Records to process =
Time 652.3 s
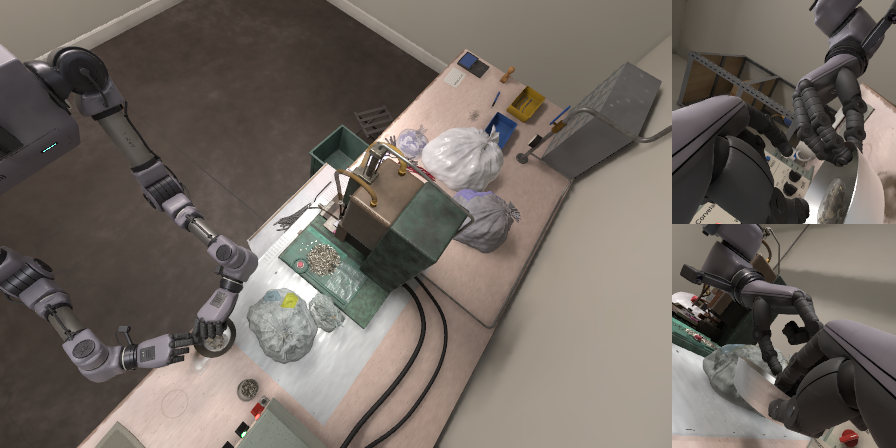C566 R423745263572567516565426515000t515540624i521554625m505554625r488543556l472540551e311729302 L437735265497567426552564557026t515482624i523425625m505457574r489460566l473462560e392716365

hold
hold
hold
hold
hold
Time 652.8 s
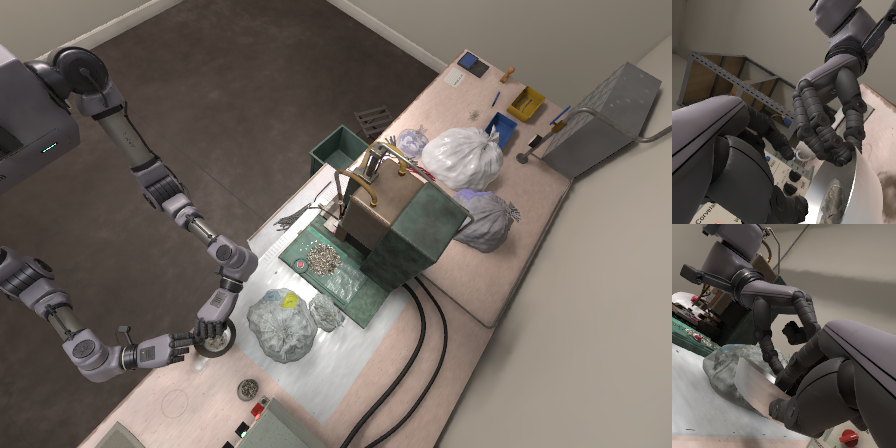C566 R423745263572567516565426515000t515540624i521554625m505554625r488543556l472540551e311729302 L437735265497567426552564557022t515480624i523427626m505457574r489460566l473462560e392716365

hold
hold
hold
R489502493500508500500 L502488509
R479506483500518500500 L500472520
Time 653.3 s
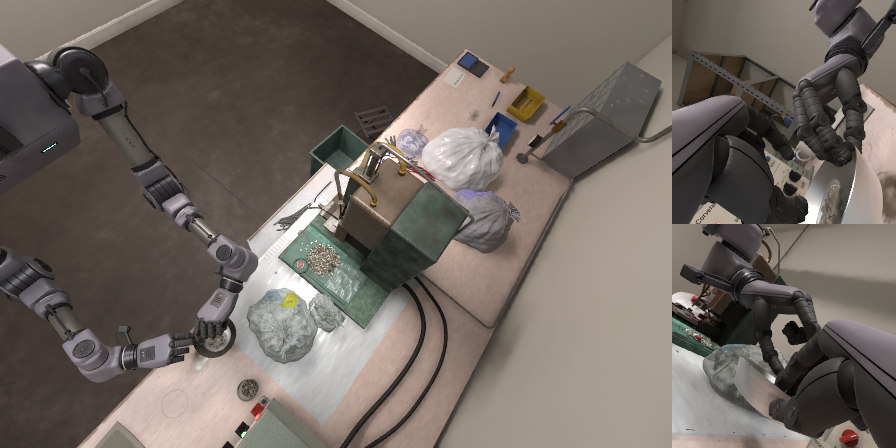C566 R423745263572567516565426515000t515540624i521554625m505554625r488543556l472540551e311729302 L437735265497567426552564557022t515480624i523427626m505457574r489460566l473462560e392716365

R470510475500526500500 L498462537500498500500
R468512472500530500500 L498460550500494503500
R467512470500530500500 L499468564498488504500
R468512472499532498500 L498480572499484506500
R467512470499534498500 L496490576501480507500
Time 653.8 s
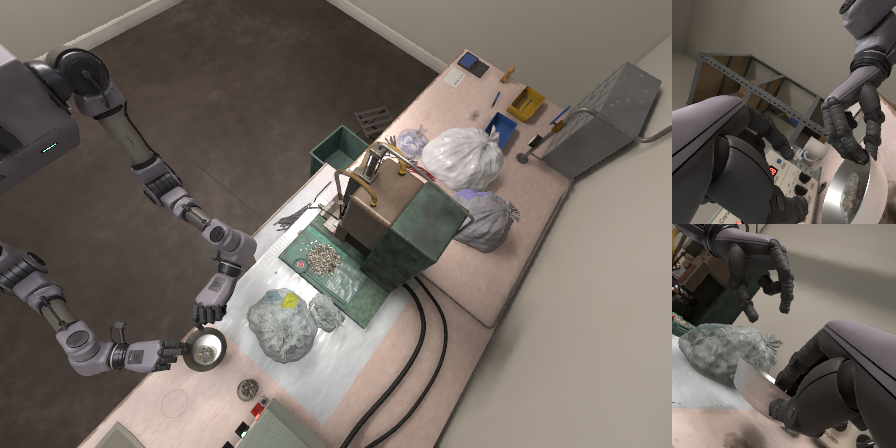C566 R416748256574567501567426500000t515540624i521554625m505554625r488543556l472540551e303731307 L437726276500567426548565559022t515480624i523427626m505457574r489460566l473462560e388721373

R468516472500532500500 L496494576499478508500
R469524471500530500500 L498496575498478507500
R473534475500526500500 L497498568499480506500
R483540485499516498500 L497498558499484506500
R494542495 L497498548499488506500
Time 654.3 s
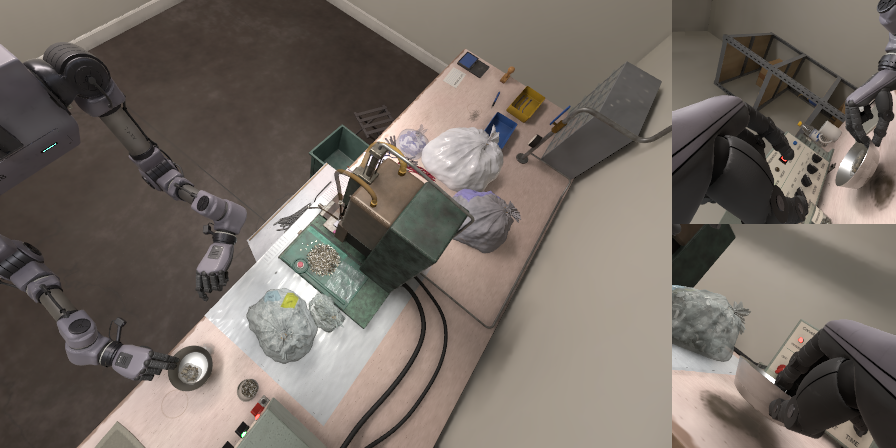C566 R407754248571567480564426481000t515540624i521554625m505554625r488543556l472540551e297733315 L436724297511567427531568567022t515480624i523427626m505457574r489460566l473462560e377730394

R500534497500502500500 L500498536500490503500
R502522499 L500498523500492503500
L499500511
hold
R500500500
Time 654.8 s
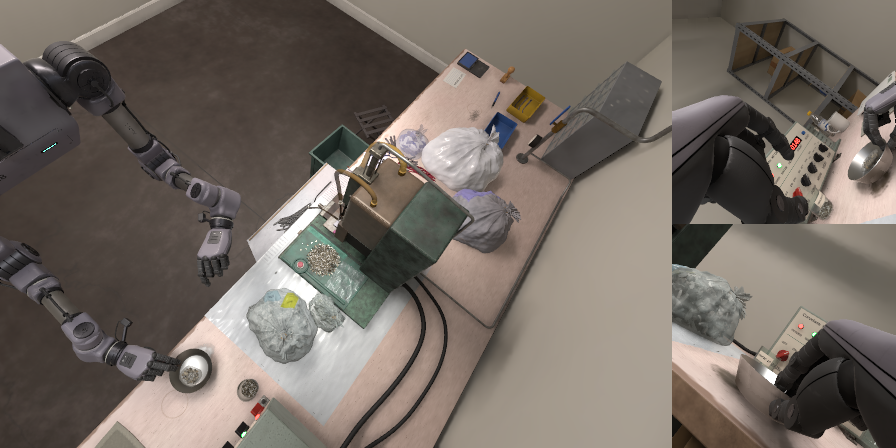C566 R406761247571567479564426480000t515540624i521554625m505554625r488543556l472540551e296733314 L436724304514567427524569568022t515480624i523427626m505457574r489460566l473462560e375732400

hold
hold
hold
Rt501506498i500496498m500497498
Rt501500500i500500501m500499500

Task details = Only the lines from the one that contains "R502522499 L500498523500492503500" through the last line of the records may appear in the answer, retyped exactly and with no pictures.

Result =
R502522499 L500498523500492503500
L499500511
hold
R500500500
Time 654.8 s
C566 R406761247571567479564426480000t515540624i521554625m505554625r488543556l472540551e296733314 L436724304514567427524569568022t515480624i523427626m505457574r489460566l473462560e375732400

hold
hold
hold
Rt501506498i500496498m500497498
Rt501500500i500500501m500499500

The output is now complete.